Here’s a story about the last time I was in a psych hospital. Contrary to what people might tell you about crazy people being more violent or less violent than other people, when some people are seriously psychotic they are, in fact, quite violent; and this is not because there are more of them who are violent, but because the violent ones tend to end up in a psych ward. If you’re crazy and violent, it’s not because you’re crazy. It’s because you’re a violent asshole anyway, regardless of any mental issues involved. In fact, on my last psych admission of two months, I was assaulted four times, and always by someone much, much bigger than I was.
There was this one guy who kept throwing packets of ketchup at me, which is supposedly some sort of gang sign for saying that I’m going to kill you (the ketchup is supposed to be blood). There was another guy who was a professional fighter who at one point didn’t like what I was talking about and who shoved me into a corner of the dayroom, while the staff watched and did nothing. There was the guy who obviously had some sort of weird developmental problem who liked to brag that he was allowed to smoke (obviously, he wasn’t) and who came at me simply because I was walking down his hallway. After he grabbed me by the shirt and starting beating me on the head, I threw my glasses across the hallway so they wouldn’t get broken, because if there’s one thing it’s virtually impossible to get in a psych ward, it’s a new set of glasses; or, as a close second, dental care. It took about a dozen people and a cop who tasered him twice to get the guy to stop fighting and to be shackled and taken away.

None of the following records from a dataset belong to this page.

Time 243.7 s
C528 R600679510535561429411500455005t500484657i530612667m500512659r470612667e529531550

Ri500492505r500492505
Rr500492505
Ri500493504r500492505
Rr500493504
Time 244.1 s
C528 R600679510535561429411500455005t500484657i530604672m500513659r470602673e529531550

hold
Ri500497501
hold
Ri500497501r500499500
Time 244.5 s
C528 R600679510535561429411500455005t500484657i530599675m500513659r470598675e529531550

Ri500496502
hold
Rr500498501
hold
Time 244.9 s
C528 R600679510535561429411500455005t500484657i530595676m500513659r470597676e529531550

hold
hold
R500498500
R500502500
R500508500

Then there was another guy who was threatening me all the time. He was bigger than me, and far more muscular, and he kept trying to come at me every day, making threats. He wouldn’t leave me alone. Finally, as he came at me early one morning, I decided to retaliate and teach him a lesson, and I kick-boxed him in the stomach. This finally got a reaction from the staff. Normally they ignore all the threats that people make toward one each other. But when you actually attack someone, they do finally pay attention. So they put me in the Seclusion Room. And you know what I did? I stole the fucking Seclusion Room blanket itself, which is the ultimate trophy of them all.

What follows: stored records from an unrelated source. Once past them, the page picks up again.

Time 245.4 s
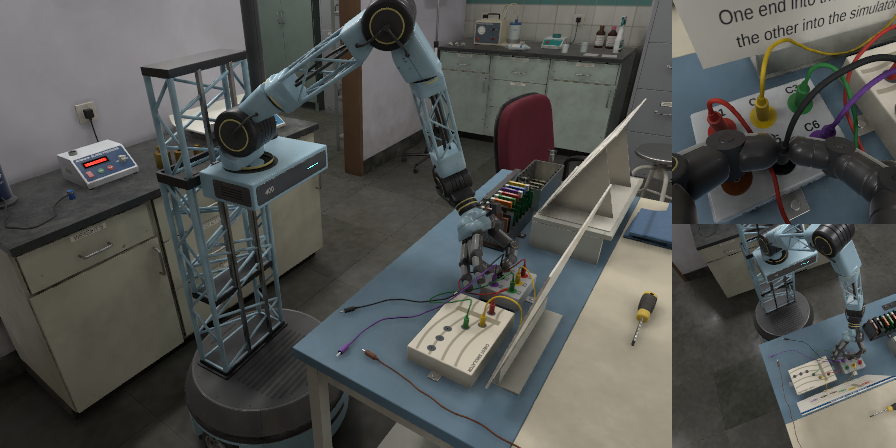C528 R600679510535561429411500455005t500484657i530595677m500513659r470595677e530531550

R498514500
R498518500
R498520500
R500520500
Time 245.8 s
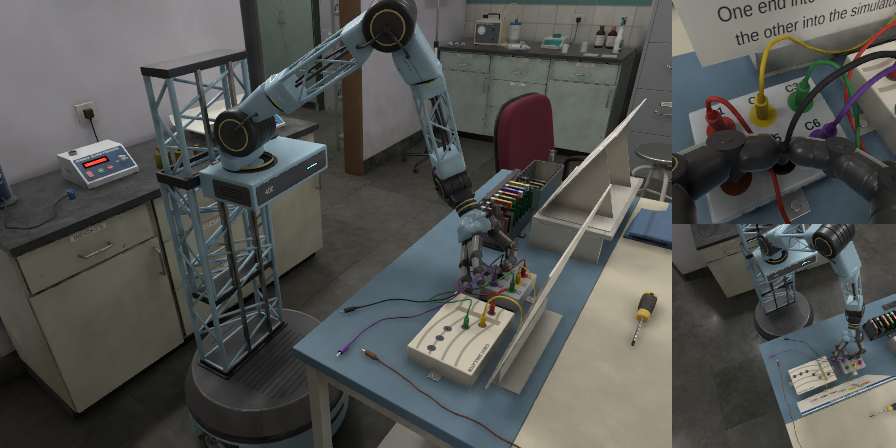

In an isolation room, there are usually only two things, both of them considered harmless: a mattress made of plastic and foam to lie down on, and an extremely heavy blanket — not a real blanket, just sort of a super-heavy, super-strong piece of cloth that is built to be so heavy that you can’t tear it apart. It doesn’t even keep you warm, really, because it is so heavy that it takes an hour for your body heat to warm it up. It is much heavier than a piece of canvas, and it doesn’t hold much heat, and you can’t destroy it because it is designed to be indestructible by any violent asshole who is put in that room. And so what I did, after they shot me in the ass with a needle and then I woke up again, was to ask the nurse (God bless her heart!) if I could take the blanket out of the isolation room to my own room (and I always get a room by myself, because I’m so much older than most people and need my privacy and I’m so obviously schizophrenic that it’s best to put me by myself), and she actually said yes! I told her I wanted it as a cover for my bed, and she actually bought it. It was better than talking a traffic cop out of a ticket.

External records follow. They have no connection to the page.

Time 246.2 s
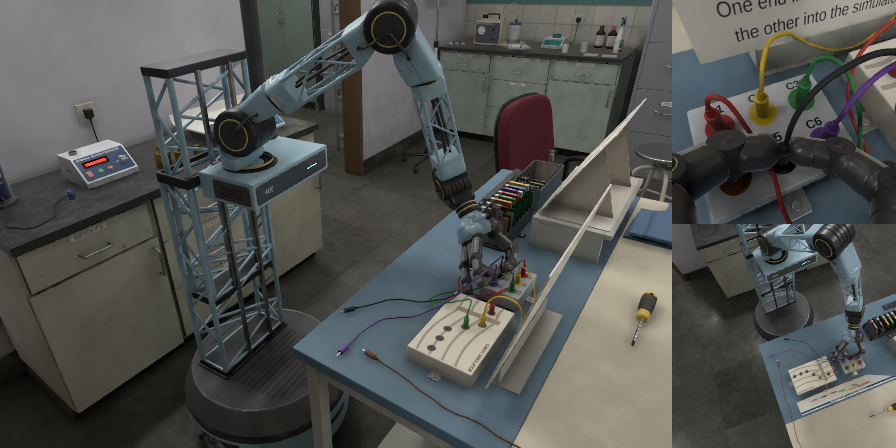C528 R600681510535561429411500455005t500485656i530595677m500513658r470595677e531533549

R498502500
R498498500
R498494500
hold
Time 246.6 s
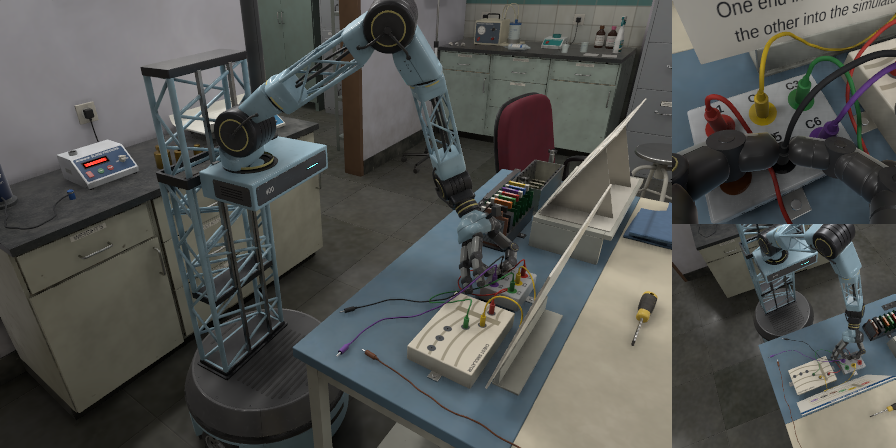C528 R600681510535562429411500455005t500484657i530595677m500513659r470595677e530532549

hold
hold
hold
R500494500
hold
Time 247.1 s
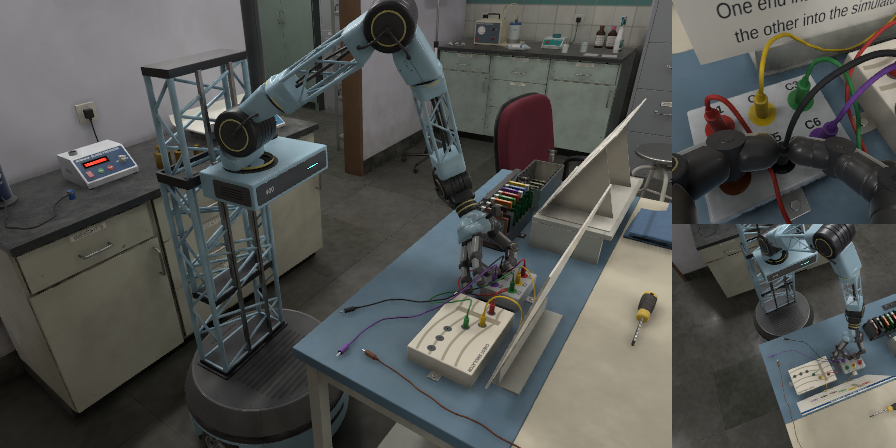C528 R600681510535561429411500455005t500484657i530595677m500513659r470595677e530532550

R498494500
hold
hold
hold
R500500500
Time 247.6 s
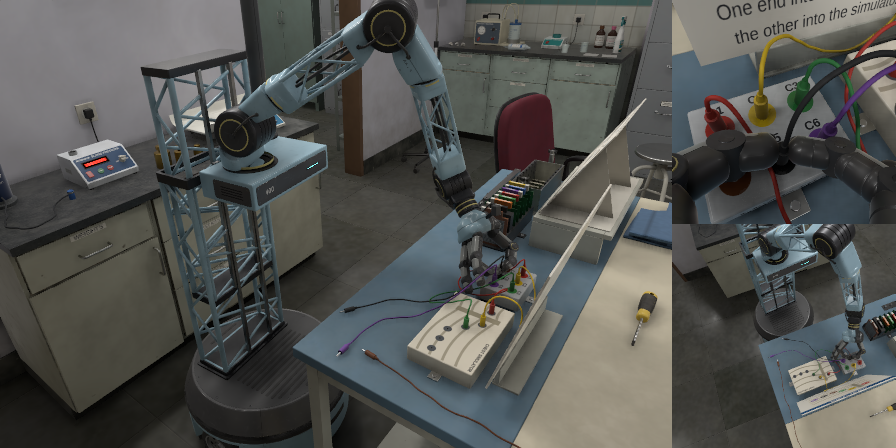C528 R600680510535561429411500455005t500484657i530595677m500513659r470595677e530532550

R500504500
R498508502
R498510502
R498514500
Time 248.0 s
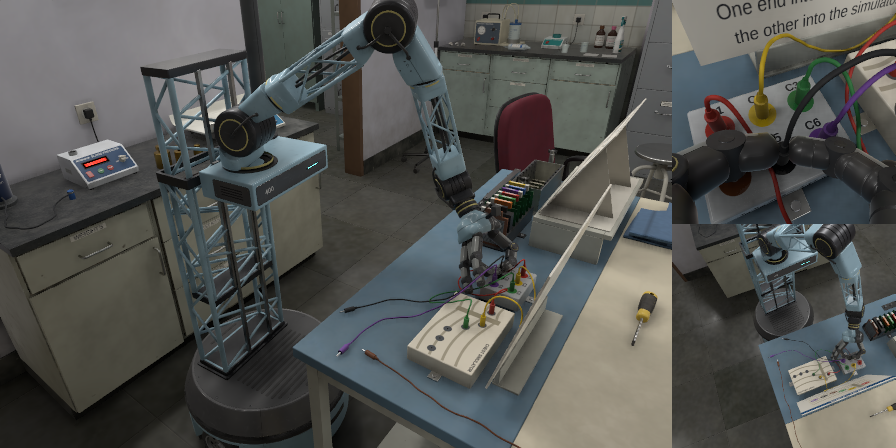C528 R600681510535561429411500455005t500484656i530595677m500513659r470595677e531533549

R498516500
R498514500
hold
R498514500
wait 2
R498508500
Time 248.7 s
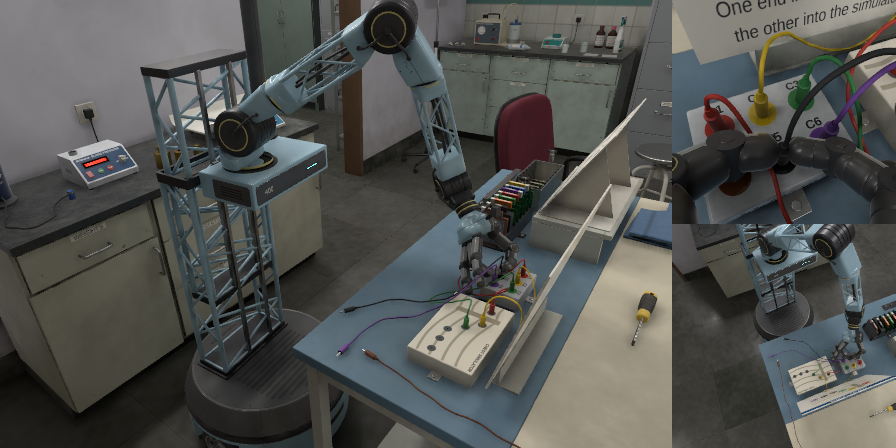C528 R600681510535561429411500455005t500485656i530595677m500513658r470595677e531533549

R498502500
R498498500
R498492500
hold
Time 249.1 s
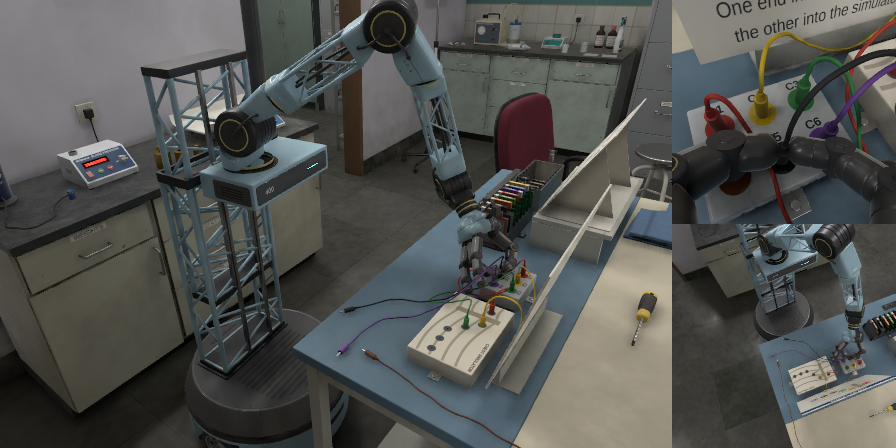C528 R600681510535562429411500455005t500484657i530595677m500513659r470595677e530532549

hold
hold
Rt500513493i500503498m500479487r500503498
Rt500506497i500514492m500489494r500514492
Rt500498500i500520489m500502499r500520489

This, my friends, was the ultimate score. I put that thing in my bag when I left (I always make sure I have a huge bag when I leave so I can take all the stuff that I’ve collected!) and I now have, in my home, the huge, heavy fucking blanket that they keep in a seclusion room. It is my ultimate trophy. No one else that I know has ever gotten one — or even dared to make the attempt.
And on the day before I left I even told the coolest mental health worker in the place what I was doing, and she grinned and laughed and walked away. No problems there!
Fuck yeah! Thank you, New Hampshire Hospital!